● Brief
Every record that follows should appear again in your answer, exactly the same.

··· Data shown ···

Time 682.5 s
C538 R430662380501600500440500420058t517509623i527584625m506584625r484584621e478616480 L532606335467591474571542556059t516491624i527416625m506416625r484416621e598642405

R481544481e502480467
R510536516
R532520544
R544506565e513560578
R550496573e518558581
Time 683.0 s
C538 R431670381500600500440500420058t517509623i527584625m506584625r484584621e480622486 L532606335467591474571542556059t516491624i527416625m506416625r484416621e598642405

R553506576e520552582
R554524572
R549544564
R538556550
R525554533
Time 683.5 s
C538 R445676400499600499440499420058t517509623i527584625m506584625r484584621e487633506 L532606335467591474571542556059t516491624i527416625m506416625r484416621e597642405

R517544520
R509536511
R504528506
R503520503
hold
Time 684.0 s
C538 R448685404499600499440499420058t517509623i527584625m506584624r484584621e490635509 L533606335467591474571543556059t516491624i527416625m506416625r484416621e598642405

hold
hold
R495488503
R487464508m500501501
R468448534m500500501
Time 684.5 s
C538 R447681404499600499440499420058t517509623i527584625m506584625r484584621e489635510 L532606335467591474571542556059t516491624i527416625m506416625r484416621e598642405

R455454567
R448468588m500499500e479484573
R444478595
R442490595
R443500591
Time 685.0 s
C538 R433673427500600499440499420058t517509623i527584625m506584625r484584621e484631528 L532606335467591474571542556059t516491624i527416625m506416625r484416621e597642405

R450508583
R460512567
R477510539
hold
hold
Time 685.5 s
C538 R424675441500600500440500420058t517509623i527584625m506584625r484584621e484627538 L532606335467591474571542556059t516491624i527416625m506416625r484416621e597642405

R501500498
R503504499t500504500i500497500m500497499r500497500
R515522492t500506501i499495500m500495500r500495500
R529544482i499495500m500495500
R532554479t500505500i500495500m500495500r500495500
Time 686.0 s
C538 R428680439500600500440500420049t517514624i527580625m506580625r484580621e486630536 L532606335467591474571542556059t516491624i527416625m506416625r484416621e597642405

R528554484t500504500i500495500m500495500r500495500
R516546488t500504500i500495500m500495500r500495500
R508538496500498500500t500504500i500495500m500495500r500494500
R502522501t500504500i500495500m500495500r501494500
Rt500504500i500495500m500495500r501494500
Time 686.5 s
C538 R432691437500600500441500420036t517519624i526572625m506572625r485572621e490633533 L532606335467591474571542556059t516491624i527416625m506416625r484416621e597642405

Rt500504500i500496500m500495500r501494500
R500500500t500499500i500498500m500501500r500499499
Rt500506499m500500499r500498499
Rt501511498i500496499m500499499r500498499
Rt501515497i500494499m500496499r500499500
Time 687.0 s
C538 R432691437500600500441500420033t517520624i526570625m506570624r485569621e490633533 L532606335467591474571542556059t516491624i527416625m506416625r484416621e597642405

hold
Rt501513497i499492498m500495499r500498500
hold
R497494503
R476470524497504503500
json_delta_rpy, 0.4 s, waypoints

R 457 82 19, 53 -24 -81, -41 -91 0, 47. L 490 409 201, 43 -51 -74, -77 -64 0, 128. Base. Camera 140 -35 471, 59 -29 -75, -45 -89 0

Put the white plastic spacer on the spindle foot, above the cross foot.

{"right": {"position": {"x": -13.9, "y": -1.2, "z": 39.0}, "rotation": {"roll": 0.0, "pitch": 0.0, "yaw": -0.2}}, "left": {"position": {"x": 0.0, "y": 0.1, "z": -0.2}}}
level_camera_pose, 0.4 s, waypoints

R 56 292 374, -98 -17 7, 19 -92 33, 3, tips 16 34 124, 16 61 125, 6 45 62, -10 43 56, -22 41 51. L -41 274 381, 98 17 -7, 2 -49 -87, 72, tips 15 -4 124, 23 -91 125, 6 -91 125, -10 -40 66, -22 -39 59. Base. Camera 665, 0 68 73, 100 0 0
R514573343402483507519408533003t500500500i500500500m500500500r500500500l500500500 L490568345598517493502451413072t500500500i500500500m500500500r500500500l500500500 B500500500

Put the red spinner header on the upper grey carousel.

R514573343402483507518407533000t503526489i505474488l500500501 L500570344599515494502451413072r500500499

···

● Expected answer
Time 682.5 s
C538 R430662380501600500440500420058t517509623i527584625m506584625r484584621e478616480 L532606335467591474571542556059t516491624i527416625m506416625r484416621e598642405

R481544481e502480467
R510536516
R532520544
R544506565e513560578
R550496573e518558581
Time 683.0 s
C538 R431670381500600500440500420058t517509623i527584625m506584625r484584621e480622486 L532606335467591474571542556059t516491624i527416625m506416625r484416621e598642405

R553506576e520552582
R554524572
R549544564
R538556550
R525554533
Time 683.5 s
C538 R445676400499600499440499420058t517509623i527584625m506584625r484584621e487633506 L532606335467591474571542556059t516491624i527416625m506416625r484416621e597642405

R517544520
R509536511
R504528506
R503520503
hold
Time 684.0 s
C538 R448685404499600499440499420058t517509623i527584625m506584624r484584621e490635509 L533606335467591474571543556059t516491624i527416625m506416625r484416621e598642405

hold
hold
R495488503
R487464508m500501501
R468448534m500500501
Time 684.5 s
C538 R447681404499600499440499420058t517509623i527584625m506584625r484584621e489635510 L532606335467591474571542556059t516491624i527416625m506416625r484416621e598642405

R455454567
R448468588m500499500e479484573
R444478595
R442490595
R443500591
Time 685.0 s
C538 R433673427500600499440499420058t517509623i527584625m506584625r484584621e484631528 L532606335467591474571542556059t516491624i527416625m506416625r484416621e597642405

R450508583
R460512567
R477510539
hold
hold
Time 685.5 s
C538 R424675441500600500440500420058t517509623i527584625m506584625r484584621e484627538 L532606335467591474571542556059t516491624i527416625m506416625r484416621e597642405

R501500498
R503504499t500504500i500497500m500497499r500497500
R515522492t500506501i499495500m500495500r500495500
R529544482i499495500m500495500
R532554479t500505500i500495500m500495500r500495500
Time 686.0 s
C538 R428680439500600500440500420049t517514624i527580625m506580625r484580621e486630536 L532606335467591474571542556059t516491624i527416625m506416625r484416621e597642405

R528554484t500504500i500495500m500495500r500495500
R516546488t500504500i500495500m500495500r500495500
R508538496500498500500t500504500i500495500m500495500r500494500
R502522501t500504500i500495500m500495500r501494500
Rt500504500i500495500m500495500r501494500
Time 686.5 s
C538 R432691437500600500441500420036t517519624i526572625m506572625r485572621e490633533 L532606335467591474571542556059t516491624i527416625m506416625r484416621e597642405

Rt500504500i500496500m500495500r501494500
R500500500t500499500i500498500m500501500r500499499
Rt500506499m500500499r500498499
Rt501511498i500496499m500499499r500498499
Rt501515497i500494499m500496499r500499500
Time 687.0 s
C538 R432691437500600500441500420033t517520624i526570625m506570624r485569621e490633533 L532606335467591474571542556059t516491624i527416625m506416625r484416621e597642405

hold
Rt501513497i499492498m500495499r500498500
hold
R497494503
R476470524497504503500
json_delta_rpy, 0.4 s, waypoints

R 457 82 19, 53 -24 -81, -41 -91 0, 47. L 490 409 201, 43 -51 -74, -77 -64 0, 128. Base. Camera 140 -35 471, 59 -29 -75, -45 -89 0

Put the white plastic spacer on the spindle foot, above the cross foot.

{"right": {"position": {"x": -13.9, "y": -1.2, "z": 39.0}, "rotation": {"roll": 0.0, "pitch": 0.0, "yaw": -0.2}}, "left": {"position": {"x": 0.0, "y": 0.1, "z": -0.2}}}
level_camera_pose, 0.4 s, waypoints

R 56 292 374, -98 -17 7, 19 -92 33, 3, tips 16 34 124, 16 61 125, 6 45 62, -10 43 56, -22 41 51. L -41 274 381, 98 17 -7, 2 -49 -87, 72, tips 15 -4 124, 23 -91 125, 6 -91 125, -10 -40 66, -22 -39 59. Base. Camera 665, 0 68 73, 100 0 0
R514573343402483507519408533003t500500500i500500500m500500500r500500500l500500500 L490568345598517493502451413072t500500500i500500500m500500500r500500500l500500500 B500500500

Put the red spinner header on the upper grey carousel.

R514573343402483507518407533000t503526489i505474488l500500501 L500570344599515494502451413072r500500499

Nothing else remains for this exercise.